Releasing at Scale Panel

  • Panel Members:
    • Chuck Rossi of Facebook
    • Helena Tian of Google (Google+ I believe)
    • Jos Boumans of Krux Digital
    • Daniel Schauenberg of Etsy
  • Make tools available to your Devs to do and know (monitoring) about releases.
  • Web is solved by mobile is an unsolved problem. Check Rossi really was not happy with the state of mobile deployment.
  • Decouple your code and configs so a config change doesn’t get held up by code.
  • There is a tension between quick features and stability.
  • Degrade gracefully.
  • Facebook want more open source because they don’t want to solve this by themselves.
  • It isn’t a question of if something breaks but when and you want to know before the client.
  • If something does go wrong then you can pay for it in latency, accuracy, etc. Again, gracefully degrade.
  • Measure everything, fail gracefully, run like production in dev, and your deploy tools are production.

Cascading Failures by Mike Ulrich of Google

  • Stop positive feedback loops from getting out of control. An example is 1 instance failing causing increased load over other instances leading to additional failures. “Lasering a backend to death.”
  • To prevent, reduce the time to recover, gracefully degrade instead of failing, and load test. Limit the number of in flight requests, drop what you can afford to if needed. Triggers include, load pattern shifts, unexpected increases in traffic (networking hiccup causes a pause for 20 seconds and then everything crashes in at once), operational failures. Failure of a service is bad because you are both not serving requests and having to wait for the service to recover. Know your QPS and total failure QPS.
  • Loop retries can make things much worse but randomized, exponential back-offs can mitigate some of that risk. Limit your retries. Remember that you are holding the request in memory while retrying is happening. Push that to the user side if practical.
  • Recognize that your systems have limits. Don’t trust the internal components of your system. Try to limit positive feedback. Test your assumptions.

 Load Shedding Panel

  • Panel Members:
    • Manjot Pahwa of Google
    • Jos Boumans of Krux Digital
    • Nick Berry of LinkedIn
    • Bruce Wong of Netflix
  • Identify there is a problem and identify what can be dropped.
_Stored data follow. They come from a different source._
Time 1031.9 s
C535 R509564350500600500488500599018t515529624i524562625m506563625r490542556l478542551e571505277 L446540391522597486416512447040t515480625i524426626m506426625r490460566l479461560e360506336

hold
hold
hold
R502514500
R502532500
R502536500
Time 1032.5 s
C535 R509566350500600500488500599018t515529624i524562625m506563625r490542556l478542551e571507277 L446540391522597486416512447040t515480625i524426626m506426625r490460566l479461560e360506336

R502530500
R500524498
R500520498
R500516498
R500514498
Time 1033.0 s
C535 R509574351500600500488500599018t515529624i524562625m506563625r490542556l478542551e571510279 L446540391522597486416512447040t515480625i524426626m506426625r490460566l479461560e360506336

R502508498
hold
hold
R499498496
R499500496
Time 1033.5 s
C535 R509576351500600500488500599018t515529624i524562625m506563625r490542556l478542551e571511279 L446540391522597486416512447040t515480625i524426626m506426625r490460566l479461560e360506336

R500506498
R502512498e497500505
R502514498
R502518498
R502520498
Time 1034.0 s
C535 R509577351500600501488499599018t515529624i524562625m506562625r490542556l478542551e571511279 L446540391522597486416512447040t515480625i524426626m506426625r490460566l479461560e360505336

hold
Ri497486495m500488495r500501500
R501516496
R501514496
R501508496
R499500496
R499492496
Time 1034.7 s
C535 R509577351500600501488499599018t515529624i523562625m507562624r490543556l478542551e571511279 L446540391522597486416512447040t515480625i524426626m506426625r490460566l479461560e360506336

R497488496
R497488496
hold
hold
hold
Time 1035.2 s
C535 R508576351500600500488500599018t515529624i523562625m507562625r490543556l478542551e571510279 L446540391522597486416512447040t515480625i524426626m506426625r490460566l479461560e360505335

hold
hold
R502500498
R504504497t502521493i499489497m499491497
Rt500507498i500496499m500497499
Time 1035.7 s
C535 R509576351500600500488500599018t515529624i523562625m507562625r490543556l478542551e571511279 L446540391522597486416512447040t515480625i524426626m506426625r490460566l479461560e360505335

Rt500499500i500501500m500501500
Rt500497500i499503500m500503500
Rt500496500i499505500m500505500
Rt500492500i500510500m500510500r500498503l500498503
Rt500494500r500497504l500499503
Understanding the business is critical to understanding what is important and must be kept.
  • End users’s happiness is critical.
  • A general takeaway from this panel is that everything depends on your business. There are a lot of questions without generalized answers. Do you degrade everyone or stop a % of users? How do you know how much to shed and what?
  • Retries can save or kill you.
  • Provide tools to empower your Devs.
  • Automatic shedding has pros and cons. You should start with manual controls as those will progress towards automated systems. Have a button to turn off the automated system.
  • Cloud auto-scaling can mask issues. You have to be disciplined to find and fix issues. Cloud gives extra issues with disk, network (can’t run a wire between two VMs), etc. If small, you can spend money to cover peaks. That doesn’t work as well when you’re really large.
  • Understand your user’s expectations. Know the layers of your app and where you can shed. Isolate.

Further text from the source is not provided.